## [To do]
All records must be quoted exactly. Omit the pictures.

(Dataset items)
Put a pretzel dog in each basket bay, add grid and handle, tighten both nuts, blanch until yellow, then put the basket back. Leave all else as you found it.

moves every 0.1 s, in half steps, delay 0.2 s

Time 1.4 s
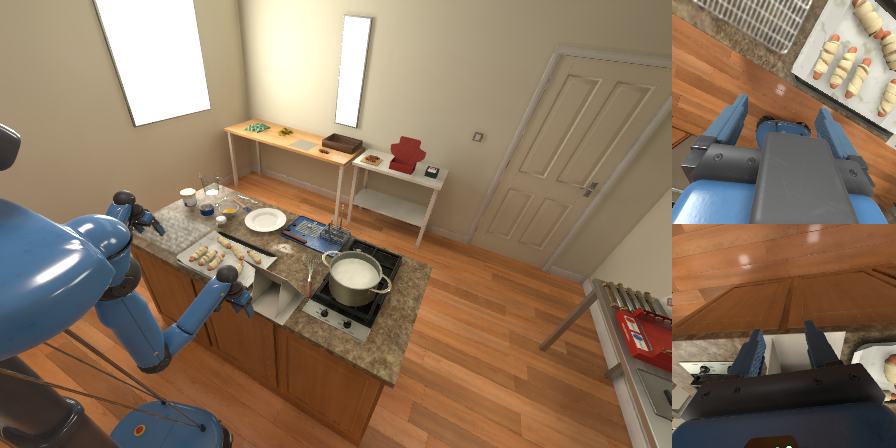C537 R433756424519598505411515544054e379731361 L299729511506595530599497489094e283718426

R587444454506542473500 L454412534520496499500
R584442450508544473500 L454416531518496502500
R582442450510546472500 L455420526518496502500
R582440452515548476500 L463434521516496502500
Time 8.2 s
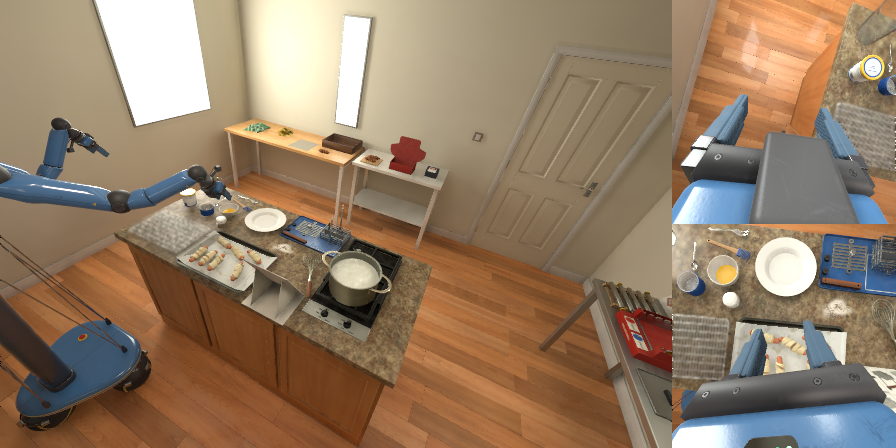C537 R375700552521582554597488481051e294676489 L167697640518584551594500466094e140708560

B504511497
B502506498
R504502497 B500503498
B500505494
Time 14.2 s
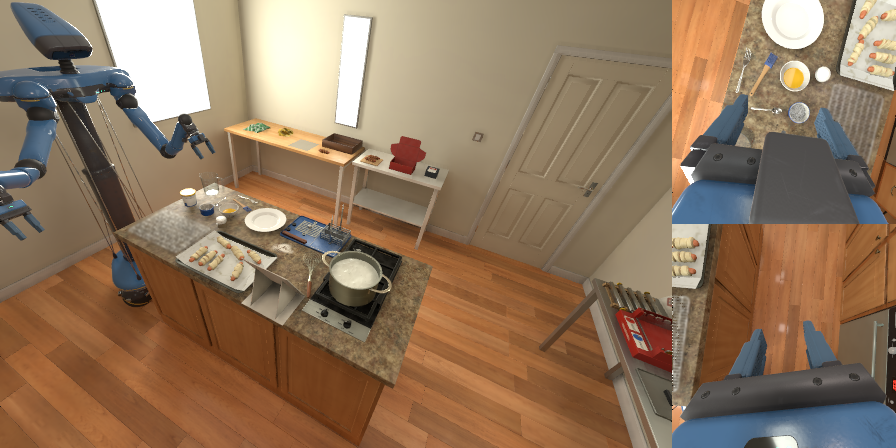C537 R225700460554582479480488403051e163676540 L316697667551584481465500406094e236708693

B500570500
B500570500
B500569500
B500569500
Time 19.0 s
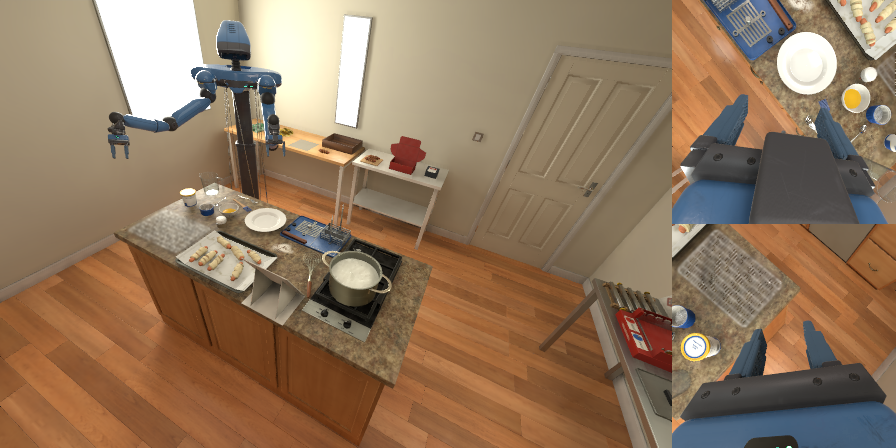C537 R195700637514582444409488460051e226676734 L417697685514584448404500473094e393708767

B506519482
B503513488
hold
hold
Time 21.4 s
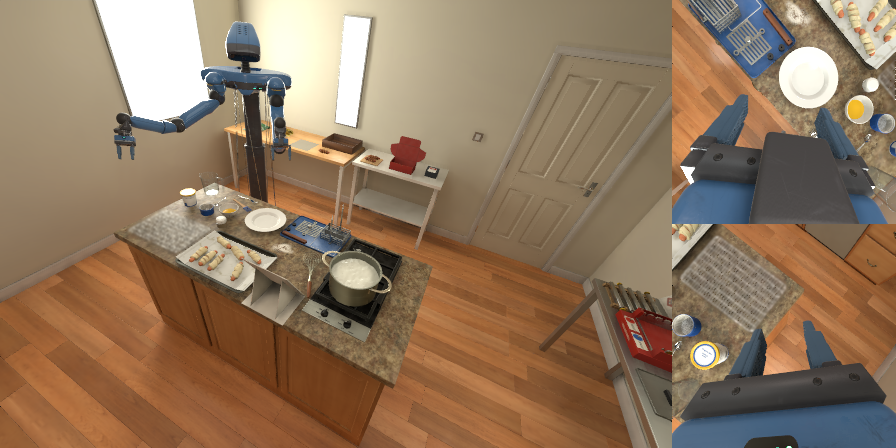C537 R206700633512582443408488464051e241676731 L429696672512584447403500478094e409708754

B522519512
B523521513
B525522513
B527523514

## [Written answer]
Put a pretzel dog in each basket bay, add grid and handle, tighten both nuts, blanch until yellow, then put the basket back. Leave all else as you found it.

moves every 0.1 s, in half steps, delay 0.2 s

Time 1.4 s
C537 R433756424519598505411515544054e379731361 L299729511506595530599497489094e283718426

R587444454506542473500 L454412534520496499500
R584442450508544473500 L454416531518496502500
R582442450510546472500 L455420526518496502500
R582440452515548476500 L463434521516496502500
Time 8.2 s
C537 R375700552521582554597488481051e294676489 L167697640518584551594500466094e140708560

B504511497
B502506498
R504502497 B500503498
B500505494
Time 14.2 s
C537 R225700460554582479480488403051e163676540 L316697667551584481465500406094e236708693

B500570500
B500570500
B500569500
B500569500
Time 19.0 s
C537 R195700637514582444409488460051e226676734 L417697685514584448404500473094e393708767

B506519482
B503513488
hold
hold
Time 21.4 s
C537 R206700633512582443408488464051e241676731 L429696672512584447403500478094e409708754

B522519512
B523521513
B525522513
B527523514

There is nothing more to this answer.